I'm trying to query an SQL Server view with Entity Framework and only return rows that are distinct based on multiple columns.

I've tried a solution based on this answer (GroupBy and then Select(g => g.FirstOrDefault()), but I'm still getting duplicate rows.

Table structure (this is a fairly complex view in the real database, but the final output is similar in structure to this example):

CREATE TABLE Example (
    ID_A BIGINT,
    ID_B BIGINT,
    ID_C BIGINT,

    Type_A NVARCHAR(50),
    Type_B NVARCHAR(50),

    ID_Z BIGINT,

    Foo NVARCHAR(200),
    Bar NVARCHAR(200)
)

Example data:

INSERT INTO Example (ID_A, ID_B, ID_C, Type_A, Type_B,  ID_Z,  Foo, Bar)
VALUES (1, 1, 1, 'TypeA1', 'TypeB1',  1,  'foo1', 'bar1'), -- This row and the next one represent the same main record (1) joined to different "Z" records (1 and 2)
       (1, 1, 1, 'TypeA1', 'TypeB1',  2,  'foo1', 'bar1'),
       (2, 1, 2, 'TypeA2', 'TypeA2',  1,  'foo2', 'bar2'), -- This row and the next two represent the same main record (2) joined to different "Z" records (1, 2 and 3)
       (2, 1, 2, 'TypeA2', 'TypeA2',  2,  'foo2', 'bar2'),
       (2, 1, 2, 'TypeA2', 'TypeA2',  3,  'foo2', 'bar2')

Entity class:

public class ExampleEntity
{
    [Key]
    public long ID_A { get; set; }
    public long ID_B { get; set; }
    public long ID_C { get; set; }

    public string Type_A { get; set; }
    public string Type_B { get; set; }

    public long? ID_Z { get; set; }

    public string Foo { get; set; }
    public string Bar { get; set; }

Entity configuration:

public class ExampleEntityConfiguration : EntityTypeConfiguration<ExampleEntity>
{
    public ExampleEntityConfiguration()
    {
        // Properties
        this.Property(t => t.ID_A)
            .HasDatabaseGeneratedOption(DatabaseGeneratedOption.None);

        // Table & Column Mappings
        this.ToTable("Example");
        this.Property(t => t.ID_A).HasColumnName("ID_A");
        this.Property(t => t.ID_B).HasColumnName("ID_B");
        this.Property(t => t.ID_C).HasColumnName("ID_C");

        this.Property(t => t.Type_A).HasColumnName("Type_A");
        this.Property(t => t.Type_B).HasColumnName("Type_B");

        this.Property(t => t.ID_Z).HasColumnName("ID_Z");

        this.Property(t => t.Foo).HasColumnName("Foo");
        this.Property(t => t.Bar).HasColumnName("Bar");
    }
}

ID_A, ID_B, ID_C, Type_A and Type_B identify the "main" entity and ID_Z identifies the joined "Z" entity. Foo and Bar are non-unique data columns that need to be included in the final results.
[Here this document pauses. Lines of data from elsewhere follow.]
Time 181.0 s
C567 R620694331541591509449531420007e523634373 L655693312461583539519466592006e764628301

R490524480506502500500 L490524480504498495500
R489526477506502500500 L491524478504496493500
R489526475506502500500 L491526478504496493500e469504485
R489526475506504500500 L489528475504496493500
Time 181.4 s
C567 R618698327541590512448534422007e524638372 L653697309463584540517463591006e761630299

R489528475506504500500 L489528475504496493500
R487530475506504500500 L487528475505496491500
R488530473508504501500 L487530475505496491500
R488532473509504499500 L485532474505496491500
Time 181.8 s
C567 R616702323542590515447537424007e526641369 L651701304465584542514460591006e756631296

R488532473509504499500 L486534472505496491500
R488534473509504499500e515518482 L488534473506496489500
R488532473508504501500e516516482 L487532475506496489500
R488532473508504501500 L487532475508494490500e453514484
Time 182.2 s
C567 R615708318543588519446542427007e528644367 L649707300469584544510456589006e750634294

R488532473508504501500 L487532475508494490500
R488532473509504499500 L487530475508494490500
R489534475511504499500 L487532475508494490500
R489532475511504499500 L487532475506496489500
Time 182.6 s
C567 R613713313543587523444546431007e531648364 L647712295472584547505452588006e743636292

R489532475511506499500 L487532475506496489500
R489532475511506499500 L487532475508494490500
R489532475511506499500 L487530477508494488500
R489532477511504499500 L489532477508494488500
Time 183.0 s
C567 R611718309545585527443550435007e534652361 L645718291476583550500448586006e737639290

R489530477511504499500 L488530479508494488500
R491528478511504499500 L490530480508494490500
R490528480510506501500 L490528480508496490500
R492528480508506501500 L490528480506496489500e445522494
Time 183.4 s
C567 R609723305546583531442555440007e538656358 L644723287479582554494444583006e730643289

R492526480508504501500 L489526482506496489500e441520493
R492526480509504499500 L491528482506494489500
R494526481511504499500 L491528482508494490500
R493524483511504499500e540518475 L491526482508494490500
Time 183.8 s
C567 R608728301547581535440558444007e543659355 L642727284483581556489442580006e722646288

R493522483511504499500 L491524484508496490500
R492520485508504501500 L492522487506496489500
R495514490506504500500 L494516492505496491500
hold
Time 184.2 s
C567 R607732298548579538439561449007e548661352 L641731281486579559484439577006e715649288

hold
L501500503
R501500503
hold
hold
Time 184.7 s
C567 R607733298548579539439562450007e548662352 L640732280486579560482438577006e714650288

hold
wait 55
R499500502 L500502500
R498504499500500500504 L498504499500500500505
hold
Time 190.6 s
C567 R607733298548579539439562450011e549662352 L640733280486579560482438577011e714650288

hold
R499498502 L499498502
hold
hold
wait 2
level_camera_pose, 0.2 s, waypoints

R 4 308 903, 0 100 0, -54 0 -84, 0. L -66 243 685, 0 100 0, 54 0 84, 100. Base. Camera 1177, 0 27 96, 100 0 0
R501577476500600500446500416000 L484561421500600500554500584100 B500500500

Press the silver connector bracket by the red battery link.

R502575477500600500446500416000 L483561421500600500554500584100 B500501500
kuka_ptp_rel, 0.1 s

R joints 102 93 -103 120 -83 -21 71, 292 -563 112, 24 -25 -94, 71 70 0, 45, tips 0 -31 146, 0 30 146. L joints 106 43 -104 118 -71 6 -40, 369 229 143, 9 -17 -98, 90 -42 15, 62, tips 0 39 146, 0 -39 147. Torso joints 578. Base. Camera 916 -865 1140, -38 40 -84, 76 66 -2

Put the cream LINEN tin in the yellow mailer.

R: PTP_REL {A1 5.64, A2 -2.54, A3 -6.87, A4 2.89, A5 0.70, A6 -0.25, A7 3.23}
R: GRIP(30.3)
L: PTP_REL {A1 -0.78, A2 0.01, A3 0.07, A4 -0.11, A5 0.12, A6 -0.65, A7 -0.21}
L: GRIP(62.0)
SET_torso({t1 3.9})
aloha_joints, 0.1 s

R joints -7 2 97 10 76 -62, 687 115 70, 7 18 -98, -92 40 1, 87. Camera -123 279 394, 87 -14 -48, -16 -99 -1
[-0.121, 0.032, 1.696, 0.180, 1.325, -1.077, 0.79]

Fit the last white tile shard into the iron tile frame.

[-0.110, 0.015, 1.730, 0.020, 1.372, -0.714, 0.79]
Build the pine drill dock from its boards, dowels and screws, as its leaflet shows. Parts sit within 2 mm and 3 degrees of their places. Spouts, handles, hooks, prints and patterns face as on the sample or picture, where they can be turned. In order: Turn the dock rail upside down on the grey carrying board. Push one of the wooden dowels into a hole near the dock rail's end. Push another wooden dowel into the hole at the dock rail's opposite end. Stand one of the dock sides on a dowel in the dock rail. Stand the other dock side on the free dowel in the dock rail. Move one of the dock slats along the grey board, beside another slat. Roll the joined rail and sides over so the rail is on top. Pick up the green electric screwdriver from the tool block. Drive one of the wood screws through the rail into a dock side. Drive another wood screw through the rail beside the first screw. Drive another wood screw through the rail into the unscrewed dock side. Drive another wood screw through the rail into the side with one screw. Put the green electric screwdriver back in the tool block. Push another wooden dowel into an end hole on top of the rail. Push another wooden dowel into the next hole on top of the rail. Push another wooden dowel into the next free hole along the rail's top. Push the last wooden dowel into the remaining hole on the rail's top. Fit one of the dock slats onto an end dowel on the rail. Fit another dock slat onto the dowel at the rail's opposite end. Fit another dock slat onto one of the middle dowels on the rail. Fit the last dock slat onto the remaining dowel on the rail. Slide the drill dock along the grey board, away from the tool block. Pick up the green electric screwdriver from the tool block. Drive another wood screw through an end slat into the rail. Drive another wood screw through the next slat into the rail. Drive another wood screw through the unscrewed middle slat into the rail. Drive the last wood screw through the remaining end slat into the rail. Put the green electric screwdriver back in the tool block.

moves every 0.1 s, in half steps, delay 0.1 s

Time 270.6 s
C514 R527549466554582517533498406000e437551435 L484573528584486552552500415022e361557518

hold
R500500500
For each combination of main ID/Type values, there can be multiple ID_Z values. I need to filter by the ID_Z values and then return the distinct main entity values (based on the ID/Type values).

I've tried a query like the following:

// The `ID_Z` values to filter on
var zIDs = new List<long> { 1, 2 };

var result = context.Set<ExampleEntity>()
       .Where(e => zIDs.Contains(e.ID_Z))
       .GroupBy(e => new { e.ID_A, e.ID_B, e.ID_C, e.Type_A, e.Type_B })
       .Select(g => g.FirstOrDefault())
       .ToList();

Which results in this SQL:

SELECT 
    [Limit1].[ID_A] AS [ID_A], 
    [Limit1].[ID_B] AS [ID_B], 
    [Limit1].[ID_C] AS [ID_C], 
    [Limit1].[Type_A] AS [Type_A], 
    [Limit1].[Type_B] AS [Type_B], 
    [Limit1].[ID_Z] AS [ID_Z], 
    [Limit1].[Foo] AS [Foo], 
    [Limit1].[Bar] AS [Bar]
FROM   (
    SELECT [Extent1].[ID_A] AS [ID_A], [Extent1].[ID_B] AS [ID_B], [Extent1].[ID_C] AS [ID_C], [Extent1].[Type_A] AS [Type_A], [Extent1].[Type_B] AS [Type_B]
    FROM [dbo].[Example] AS [Extent1] WITH (NOLOCK)
    WHERE 
        ([Extent1].[ID_Z] IN (cast(1 as bigint), cast(2 as bigint))) AND ([Extent1].[ID_Z] IS NOT NULL)
) AS [Filter1]
OUTER APPLY  (
    SELECT TOP (1) 
        [Extent2].[ID_A] AS [ID_A], 
        [Extent2].[ID_B] AS [ID_B], 
        [Extent2].[ID_C] AS [ID_C], 
        [Extent2].[Type_A] AS [Type_A], 
        [Extent2].[Type_B] AS [Type_B], 
        [Extent2].[ID_Z] AS [ID_Z], 
        [Extent2].[Foo] AS [Foo], 
        [Extent2].[Bar] AS [Bar]
     FROM [dbo].[Example] AS [Extent2] WITH (NOLOCK)
     WHERE 
        ([Extent2].[ID_Z] IN (cast(1 as bigint), cast(2 as bigint))) AND ([Extent2].[ID_Z] IS NOT NULL) AND 
        ([Filter1].[ID_A] = [Extent2].[ID_A]) AND 
        ([Filter1].[ID_B] = [Extent2].[ID_B]) AND 
        ([Filter1].[ID_C] = [Extent2].[ID_C]) AND 
        (([Filter1].[Type_A] = [Extent2].[Type_A]) OR (([Filter1].[Type_A] IS NULL) AND ([Extent2].[Type_A] IS NULL))) AND 
        (([Filter1].[Type_B] = [Extent2].[Type_B]) OR (([Filter1].[Type_B] IS NULL) AND ([Extent2].[Type_B] IS NULL))) 
) AS [Limit1]

But this seems to return all of the rows matching the Z_ID filter (resulting in duplicate "main" values) instead of only returning the first row for each set of "main" ID/Type values.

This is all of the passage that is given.